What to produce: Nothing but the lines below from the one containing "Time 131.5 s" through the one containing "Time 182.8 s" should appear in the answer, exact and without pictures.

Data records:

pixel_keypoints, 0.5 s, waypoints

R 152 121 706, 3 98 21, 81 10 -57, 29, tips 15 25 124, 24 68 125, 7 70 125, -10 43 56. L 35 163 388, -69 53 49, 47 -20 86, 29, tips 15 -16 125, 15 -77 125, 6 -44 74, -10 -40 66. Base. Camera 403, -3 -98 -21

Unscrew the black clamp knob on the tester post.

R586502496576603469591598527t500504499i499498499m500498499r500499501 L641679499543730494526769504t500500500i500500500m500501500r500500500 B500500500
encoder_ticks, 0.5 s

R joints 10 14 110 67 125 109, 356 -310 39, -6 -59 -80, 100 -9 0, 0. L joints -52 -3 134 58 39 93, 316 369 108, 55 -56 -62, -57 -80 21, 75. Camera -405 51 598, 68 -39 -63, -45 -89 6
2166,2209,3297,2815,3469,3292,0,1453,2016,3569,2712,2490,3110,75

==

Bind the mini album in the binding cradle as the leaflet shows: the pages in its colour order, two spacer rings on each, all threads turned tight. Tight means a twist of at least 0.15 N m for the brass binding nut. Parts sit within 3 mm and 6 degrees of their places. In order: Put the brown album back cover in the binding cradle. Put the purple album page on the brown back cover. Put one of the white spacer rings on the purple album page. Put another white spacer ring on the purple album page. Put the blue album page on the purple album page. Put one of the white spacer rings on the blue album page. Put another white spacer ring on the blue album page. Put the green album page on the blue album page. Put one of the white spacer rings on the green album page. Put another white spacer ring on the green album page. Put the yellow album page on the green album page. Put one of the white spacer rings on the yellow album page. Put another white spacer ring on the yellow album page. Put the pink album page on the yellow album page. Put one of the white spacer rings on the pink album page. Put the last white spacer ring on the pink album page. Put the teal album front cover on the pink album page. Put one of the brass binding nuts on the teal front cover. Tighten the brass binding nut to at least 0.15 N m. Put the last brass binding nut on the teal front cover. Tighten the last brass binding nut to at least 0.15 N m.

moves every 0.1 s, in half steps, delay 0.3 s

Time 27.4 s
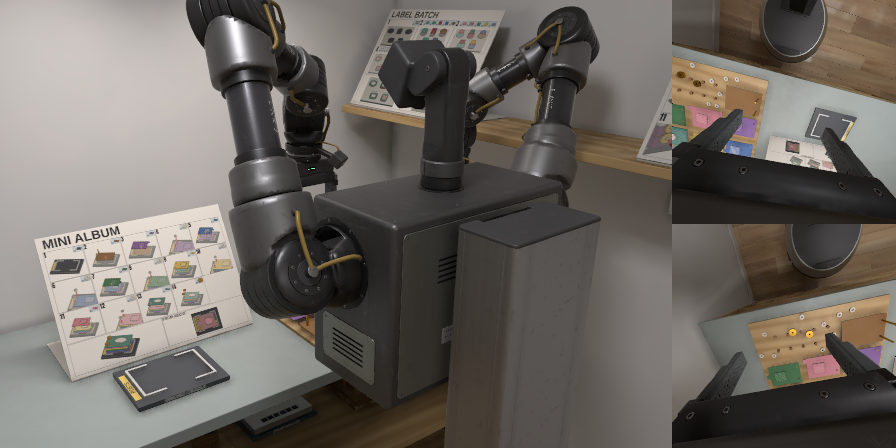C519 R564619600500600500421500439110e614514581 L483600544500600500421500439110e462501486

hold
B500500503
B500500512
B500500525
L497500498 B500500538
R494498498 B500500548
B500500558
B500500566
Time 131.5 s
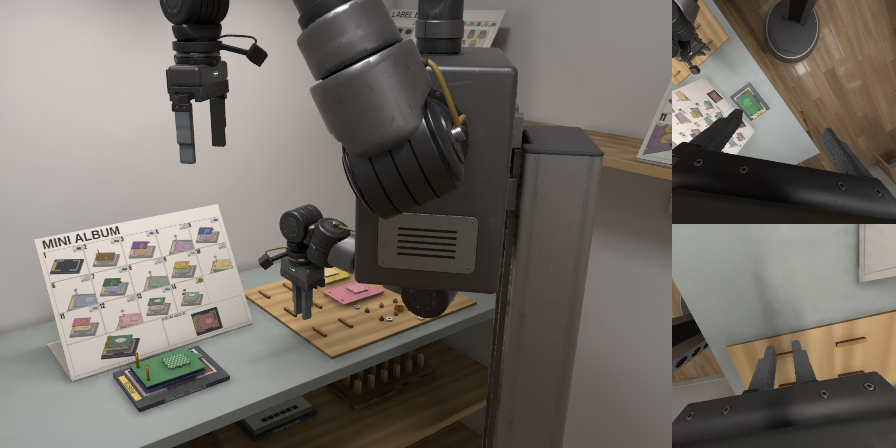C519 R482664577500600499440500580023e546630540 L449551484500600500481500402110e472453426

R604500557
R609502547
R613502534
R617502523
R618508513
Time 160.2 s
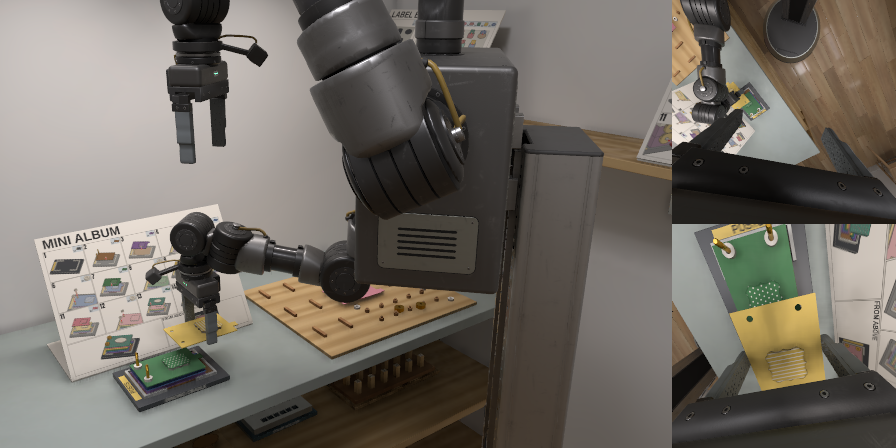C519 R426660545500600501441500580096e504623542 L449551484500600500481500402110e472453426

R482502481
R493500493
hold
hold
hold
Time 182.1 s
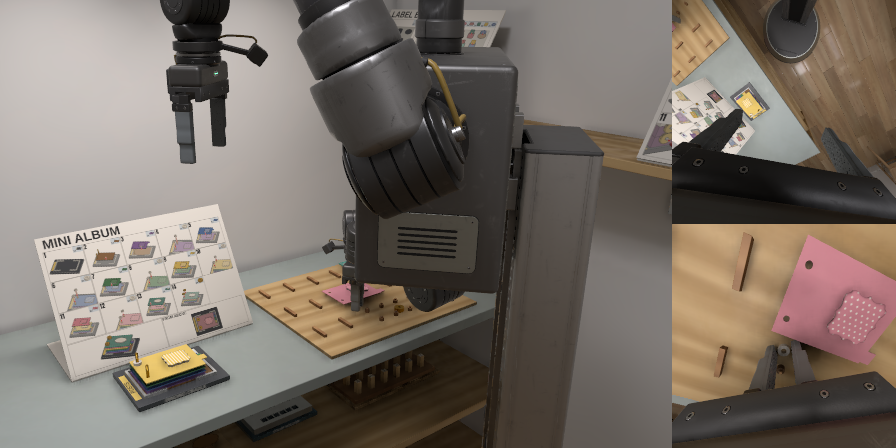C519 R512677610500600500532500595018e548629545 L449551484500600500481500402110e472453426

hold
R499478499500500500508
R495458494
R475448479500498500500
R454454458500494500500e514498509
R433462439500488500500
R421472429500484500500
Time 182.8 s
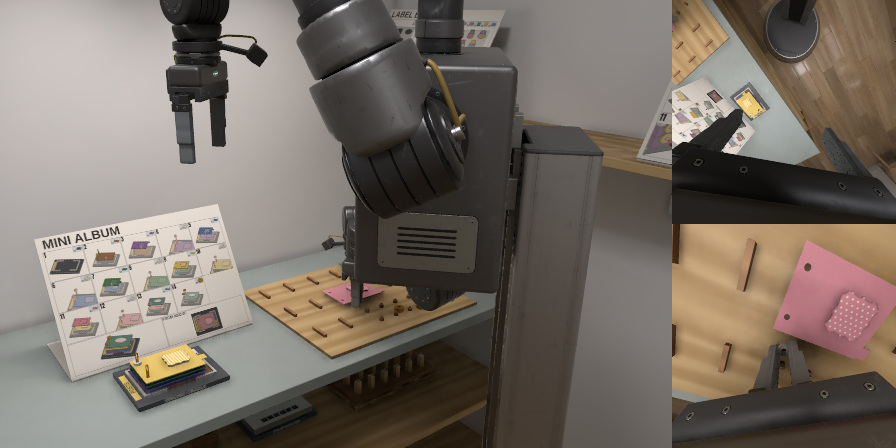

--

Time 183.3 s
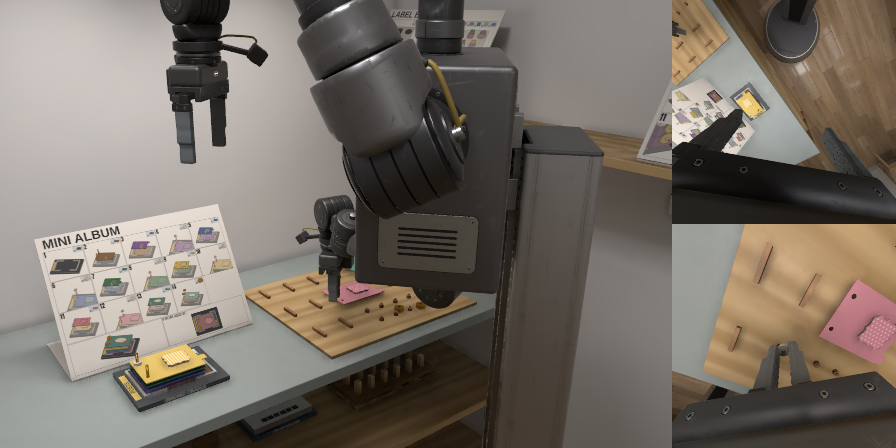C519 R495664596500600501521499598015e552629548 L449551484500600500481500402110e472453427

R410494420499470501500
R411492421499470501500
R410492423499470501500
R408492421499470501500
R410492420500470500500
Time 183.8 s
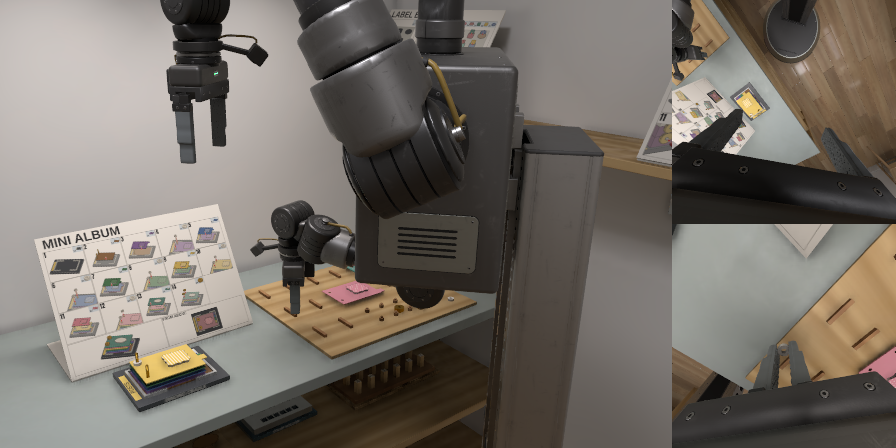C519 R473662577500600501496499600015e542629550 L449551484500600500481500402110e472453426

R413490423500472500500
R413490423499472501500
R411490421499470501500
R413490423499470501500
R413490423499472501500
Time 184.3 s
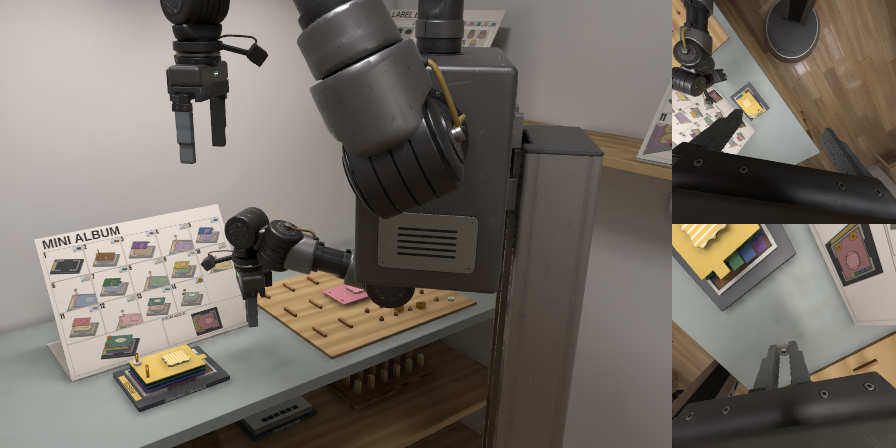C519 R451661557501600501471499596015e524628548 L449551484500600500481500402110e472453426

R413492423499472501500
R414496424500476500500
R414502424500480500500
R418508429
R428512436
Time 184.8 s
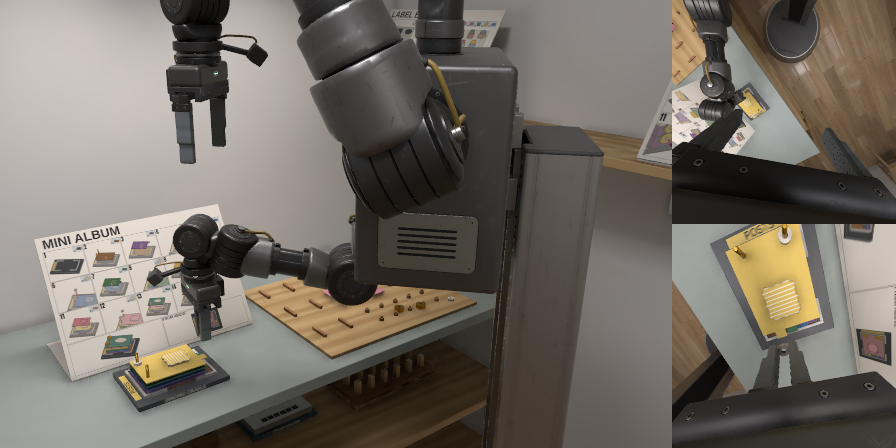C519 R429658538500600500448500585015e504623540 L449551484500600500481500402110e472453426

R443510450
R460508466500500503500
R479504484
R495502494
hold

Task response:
Time 131.5 s
C519 R482664577500600499440500580023e546630540 L449551484500600500481500402110e472453426

R604500557
R609502547
R613502534
R617502523
R618508513
Time 160.2 s
C519 R426660545500600501441500580096e504623542 L449551484500600500481500402110e472453426

R482502481
R493500493
hold
hold
hold
Time 182.1 s
C519 R512677610500600500532500595018e548629545 L449551484500600500481500402110e472453426

hold
R499478499500500500508
R495458494
R475448479500498500500
R454454458500494500500e514498509
R433462439500488500500
R421472429500484500500
Time 182.8 s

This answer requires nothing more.